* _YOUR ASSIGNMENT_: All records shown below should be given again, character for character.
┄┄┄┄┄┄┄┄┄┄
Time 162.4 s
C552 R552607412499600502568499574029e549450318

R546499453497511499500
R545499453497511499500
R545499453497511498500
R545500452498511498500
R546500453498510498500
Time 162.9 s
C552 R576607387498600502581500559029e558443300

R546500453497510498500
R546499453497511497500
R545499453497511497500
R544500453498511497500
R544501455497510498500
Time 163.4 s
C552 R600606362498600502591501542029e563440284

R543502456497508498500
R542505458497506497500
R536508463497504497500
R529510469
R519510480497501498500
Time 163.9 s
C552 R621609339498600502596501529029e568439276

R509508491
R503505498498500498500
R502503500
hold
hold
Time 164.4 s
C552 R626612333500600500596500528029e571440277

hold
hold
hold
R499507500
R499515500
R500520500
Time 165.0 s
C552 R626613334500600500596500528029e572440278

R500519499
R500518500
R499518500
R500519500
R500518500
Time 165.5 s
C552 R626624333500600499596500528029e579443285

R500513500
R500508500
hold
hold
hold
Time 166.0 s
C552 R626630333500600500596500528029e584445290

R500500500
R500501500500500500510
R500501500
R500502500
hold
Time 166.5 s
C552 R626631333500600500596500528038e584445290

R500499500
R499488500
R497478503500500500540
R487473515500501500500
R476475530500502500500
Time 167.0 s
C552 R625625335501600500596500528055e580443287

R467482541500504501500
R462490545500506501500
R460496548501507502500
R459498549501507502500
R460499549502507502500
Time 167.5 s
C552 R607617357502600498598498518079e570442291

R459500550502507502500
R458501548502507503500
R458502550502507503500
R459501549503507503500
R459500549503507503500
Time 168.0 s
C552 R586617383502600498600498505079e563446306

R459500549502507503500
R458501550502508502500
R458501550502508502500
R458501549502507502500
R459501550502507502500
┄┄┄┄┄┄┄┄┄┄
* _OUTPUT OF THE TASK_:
Time 162.4 s
C552 R552607412499600502568499574029e549450318

R546499453497511499500
R545499453497511499500
R545499453497511498500
R545500452498511498500
R546500453498510498500
Time 162.9 s
C552 R576607387498600502581500559029e558443300

R546500453497510498500
R546499453497511497500
R545499453497511497500
R544500453498511497500
R544501455497510498500
Time 163.4 s
C552 R600606362498600502591501542029e563440284

R543502456497508498500
R542505458497506497500
R536508463497504497500
R529510469
R519510480497501498500
Time 163.9 s
C552 R621609339498600502596501529029e568439276

R509508491
R503505498498500498500
R502503500
hold
hold
Time 164.4 s
C552 R626612333500600500596500528029e571440277

hold
hold
hold
R499507500
R499515500
R500520500
Time 165.0 s
C552 R626613334500600500596500528029e572440278

R500519499
R500518500
R499518500
R500519500
R500518500
Time 165.5 s
C552 R626624333500600499596500528029e579443285

R500513500
R500508500
hold
hold
hold
Time 166.0 s
C552 R626630333500600500596500528029e584445290

R500500500
R500501500500500500510
R500501500
R500502500
hold
Time 166.5 s
C552 R626631333500600500596500528038e584445290

R500499500
R499488500
R497478503500500500540
R487473515500501500500
R476475530500502500500
Time 167.0 s
C552 R625625335501600500596500528055e580443287

R467482541500504501500
R462490545500506501500
R460496548501507502500
R459498549501507502500
R460499549502507502500
Time 167.5 s
C552 R607617357502600498598498518079e570442291

R459500550502507502500
R458501548502507503500
R458502550502507503500
R459501549503507503500
R459500549503507503500
Time 168.0 s
C552 R586617383502600498600498505079e563446306

R459500549502507503500
R458501550502508502500
R458501550502508502500
R458501549502507502500
R459501550502507502500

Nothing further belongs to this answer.